Nessa mesma linha, Ball (2009) afirma que o mundo das políticas é complexo, instável e geralmente contraditório. O autor chama a atenção para os conflitos do campo das políticas, caracterizando-o como um “campo de lutas multifacetadas”, onde há disputas de valores, interesses e significados.

As políticas públicas no Brasil, incluindo as educacionais, sofrem impactos desses descompassos e interesses. Elas têm sido marcadas pela descontinuidade das ações, o que demonstra a fragilidade do planeamento educacional em longo prazo (DOURADO, 2007).

As políticas educacionais encontradas na sociedade brasileira são em sua maioria caracterizadas como “políticas de governo”, definidas por Oliveira (2011), como aquelas que o Executivo decide a formulação e implementação de determinadas medidas e programas voltadas, visando responder às demandas da agenda política interna. Já “políticas de Estado” são consideradas pela autora como aquelas que envolvem mais de uma agência do Estado, passando em geral pelo Parlamento ou diversas instâncias de discussão, resultando em mudanças com incidência em setores mais amplos da sociedade.

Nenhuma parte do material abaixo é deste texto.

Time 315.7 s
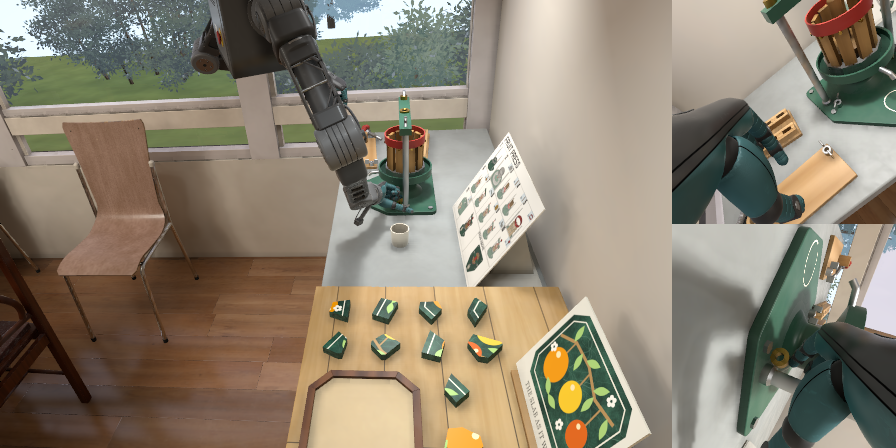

Em se tratando de políticas educacionais, Höfling (2001, p. 39) explica que ações pontuais, como aquelas presentes nas políticas de governo, “[...] são insuficientes para caracterizar uma alteração da função política desse setor”. O que deve ocorrer é a ampliação efetiva da participação dos envolvidos nas diversas esferas do governo, pois só assim serão alcançados índices positivos não só quanto à avaliação dos resultados de programas da política educacional, mas também quanto à avaliação política da educação.

De acordo com Höfling (2001), em uma sociedade desigual e heterogênea como a brasileira, a política educacional deve desempenhar importante papel tanto de democratização da estrutura ocupacional que se estabeleceu, quanto de promover a formação do cidadão, do sujeito em termos mais significativos.

Deste modo, o papel do Estado nos desdobramentos das políticas educacionais pode ser de omissão, como já comentado anteriormente, ou pode ser de comprometimento com a qualidade e democratização da educação, cabendo aos pesquisadores e teóricos identificar, analisar e desmitificar as fontes de dominação, exploração, classificação dentro de um sistema

que é ou deveria ser de todos (ESPINOZA, 2009). Como bem aponta Sotero; Sorrentino (2010, p. 3):

As ações governamentais devem ser elaboradas para a sociedade e, acima de tudo, com a sociedade, ou seja, devem ser concebidas levando em conta os desejos da coletividade, principalmente dos grupos excluídos, no sentido de promover o bem estar social. Para tal, faz-se necessário o estabelecimento de canais e espaços que promovam o diálogo para a efetiva participação da sociedade – organizada em grupos de interesse – na formulação, acompanhamento e avaliação das políticas públicas.

Nesse sentido, Höfling (2001) indica que a administração pública deveria atender a sociedade como um todo, não privilegiando interesses de grupos que detém o poder. Devem ser estabelecidos como prioritários programas de ação universalizantes com possibilidade de reversão do desequilíbrio social.